Several scholars have suggested that the relationship between the style of thinking and decision-making is stronger when the attributes of the decision task matches the characteristics of the style of thinking (Dijksterhuis & Nordgren, 2006; Epstein, 1994; Wilson & Schooler, 1991). To give an example, Inbar, Cone, and Gilovich (2010) demonstrated that the nature of the decision-making task induces people to use either deliberative or intuitive processing styles. For example, when making a preferential choice (i.e., choosing between different options, as was the case in the present study), people tend to use an intuitive decision-making style, whereas people tend to use a deliberative style if a choice is perceived as objectively evaluable (i.e., a decision that is evaluated against an objective standard). An interesting topic to investigate in the future is whether the association between anticipated happiness and choice may be weaker in decision-making tasks that require more deliberation.

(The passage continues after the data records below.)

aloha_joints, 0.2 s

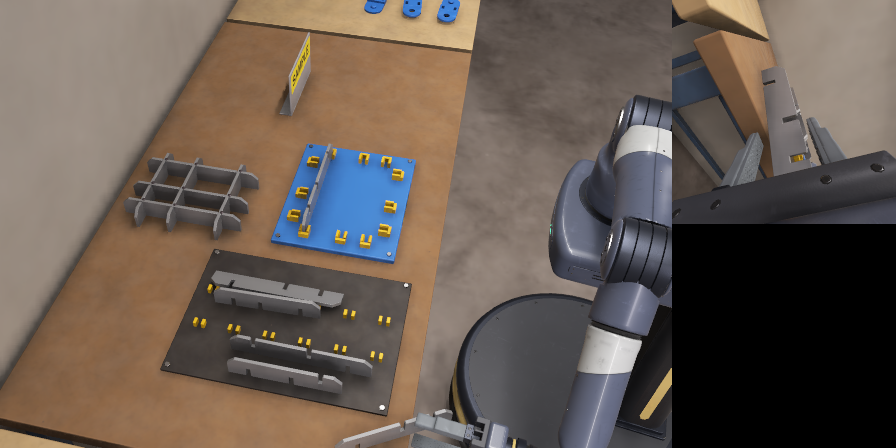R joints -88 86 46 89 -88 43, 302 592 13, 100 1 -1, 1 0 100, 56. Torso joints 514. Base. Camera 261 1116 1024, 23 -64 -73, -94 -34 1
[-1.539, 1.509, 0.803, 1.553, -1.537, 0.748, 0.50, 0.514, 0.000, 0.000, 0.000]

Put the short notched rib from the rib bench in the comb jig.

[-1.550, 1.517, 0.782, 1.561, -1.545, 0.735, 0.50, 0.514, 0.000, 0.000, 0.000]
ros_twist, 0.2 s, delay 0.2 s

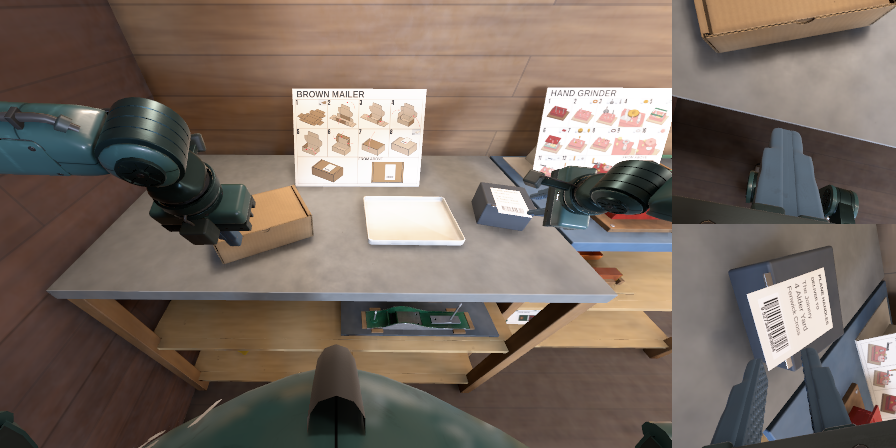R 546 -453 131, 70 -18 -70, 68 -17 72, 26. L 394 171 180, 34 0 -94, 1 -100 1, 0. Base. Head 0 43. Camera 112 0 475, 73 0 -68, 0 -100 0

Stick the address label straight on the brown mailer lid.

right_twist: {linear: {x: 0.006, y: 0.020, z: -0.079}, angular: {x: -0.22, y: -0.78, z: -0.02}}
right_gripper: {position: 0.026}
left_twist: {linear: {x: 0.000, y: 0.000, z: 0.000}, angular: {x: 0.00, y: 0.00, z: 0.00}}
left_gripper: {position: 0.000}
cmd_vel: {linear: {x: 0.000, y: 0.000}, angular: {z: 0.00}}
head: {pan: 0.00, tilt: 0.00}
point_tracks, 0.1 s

Several limitations should be considered when interpreting the present findings. First, we presented hypothetical choice options to the participants and asked them to make hypothetical choices, so that there were no real consequences of their choices. This may have discouraged participants to be strongly engaged in the task, and results may change if participants were presented with real options (i.e., choices that are relevant to their personal life or that result in real consequences). We acknowledge that this is an important limitation, as perhaps the anticipated happiness effect that we find here is inflated as compared to the role of anticipated happiness in real life. As noted above, in real life concerns like norms should become more salient when the choices have actual consequences, and can be perceived and ‘judged’ by others. Future research should replicate the present findings for actual real-life choices, and examine potential moderators of the role of anticipated happiness in making actual choices.

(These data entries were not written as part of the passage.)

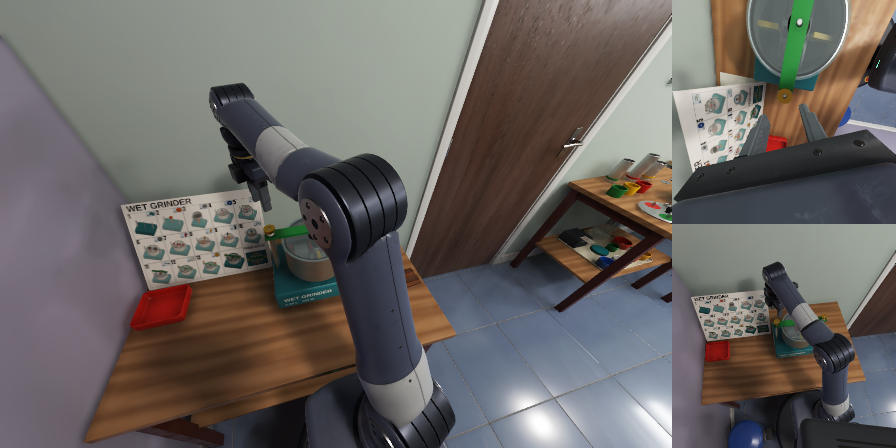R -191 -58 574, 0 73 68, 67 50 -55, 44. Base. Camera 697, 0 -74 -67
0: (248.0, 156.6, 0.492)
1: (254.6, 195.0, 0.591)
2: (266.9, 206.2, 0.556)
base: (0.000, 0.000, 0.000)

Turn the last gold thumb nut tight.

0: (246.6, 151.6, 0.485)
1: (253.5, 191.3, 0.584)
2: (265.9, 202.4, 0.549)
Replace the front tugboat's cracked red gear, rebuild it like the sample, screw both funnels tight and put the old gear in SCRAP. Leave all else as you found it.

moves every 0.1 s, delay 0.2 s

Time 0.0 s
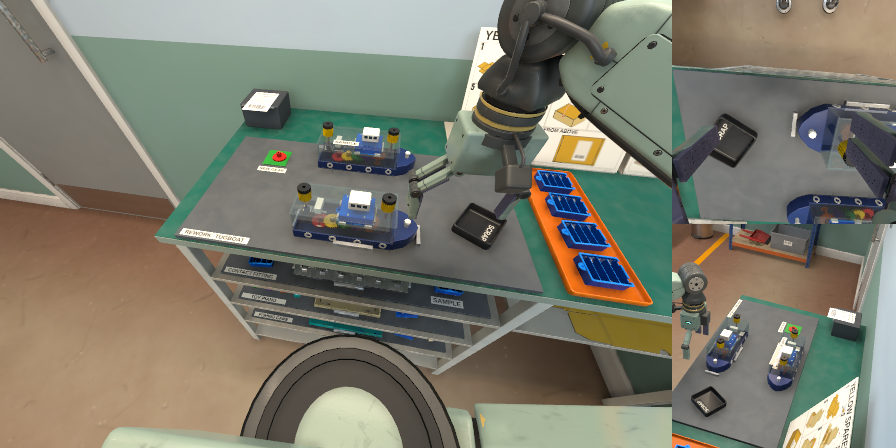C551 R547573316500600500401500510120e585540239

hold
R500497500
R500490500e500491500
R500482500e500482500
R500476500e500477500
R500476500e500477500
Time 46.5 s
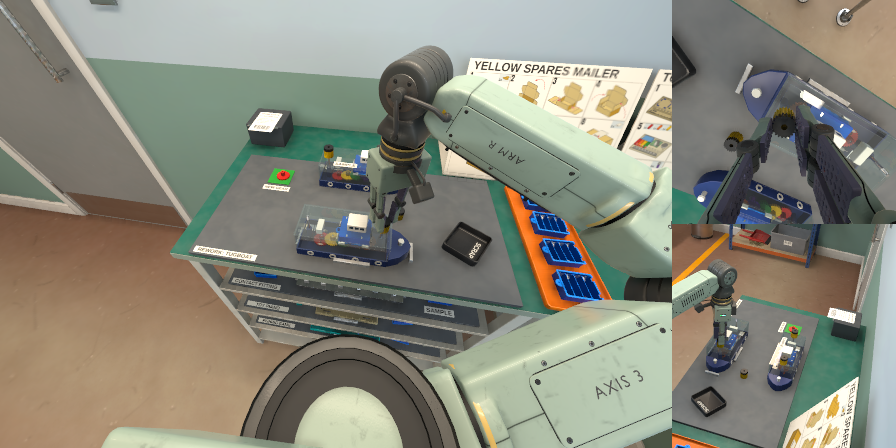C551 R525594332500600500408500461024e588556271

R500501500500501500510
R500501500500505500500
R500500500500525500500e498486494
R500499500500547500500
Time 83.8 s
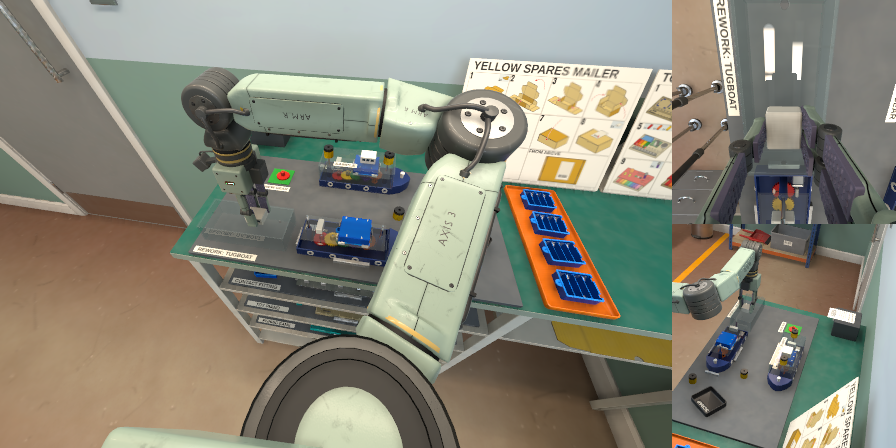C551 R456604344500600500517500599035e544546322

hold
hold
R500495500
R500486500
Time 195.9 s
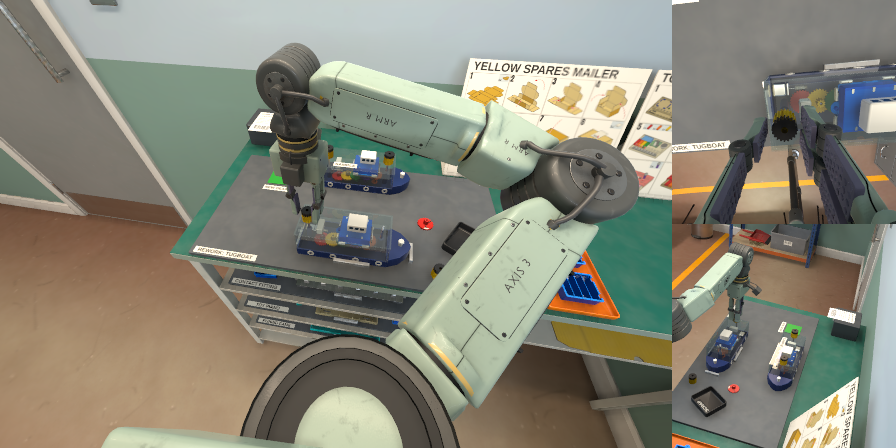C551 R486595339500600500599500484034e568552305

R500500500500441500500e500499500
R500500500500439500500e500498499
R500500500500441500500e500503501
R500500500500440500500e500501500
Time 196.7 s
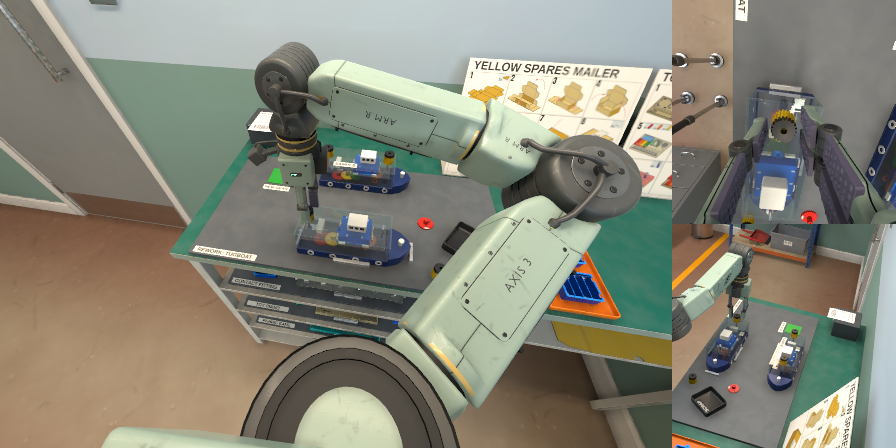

Second, even though participants in the deliberative (versus intuitive) condition did report that they engaged in more deliberation, and indeed took more time to make a decision, probably this still does not reflect the amount of deliberation that people engage in when making a choice in real life. It is likely that more deliberative thinking is required to overwrite the effects of anticipated happiness on choice, as we predicted. Thus, even though that we found converging (null) evidence that both individual difference measures and an experimental manipulation did not affect the role of happiness in decision-making at all, future research needs to try stronger manipulations of thinking style, in combination with actual rather than hypothetical choices.

Finally, participants were instructed explicitly to reflect on the anticipated happiness of a choice option, which in itself may have influenced their subsequent choice. For example, the anticipated happiness question may have served as a ‘prime’ for the choice. With regard to this point, our study arguably is a methodological improvement to the Benjamin et al. (2012) study, in which participants responded to the anticipated happiness, and to the choice question right after each other, whereas in our study there was at least five days in between the anticipated happiness question and the choice. Still, we do not know to what extent in real life people spontaneously make an estimation of the happiness outcomes of a choice before they actually make a choice.

Conclusion

The present research found the effect of anticipated happiness on choice, irrespective of participants’ way and preference of thinking (and irrespective of subjective happiness, materialistic value, and pursuit of happiness; as shown in the online supporting materials). In other words, we did not find support that any seemingly relevant personality characteristic, nor an induced decision style, weakened (nor strengthened) the influence of anticipated happiness on the choices that participants made. Although these findings should be considered in light of some limitations, they are consistent with the general idea that happiness is a prominent driver in the lives of most people. It is our hope that the present results form a springboard to further examine this topic.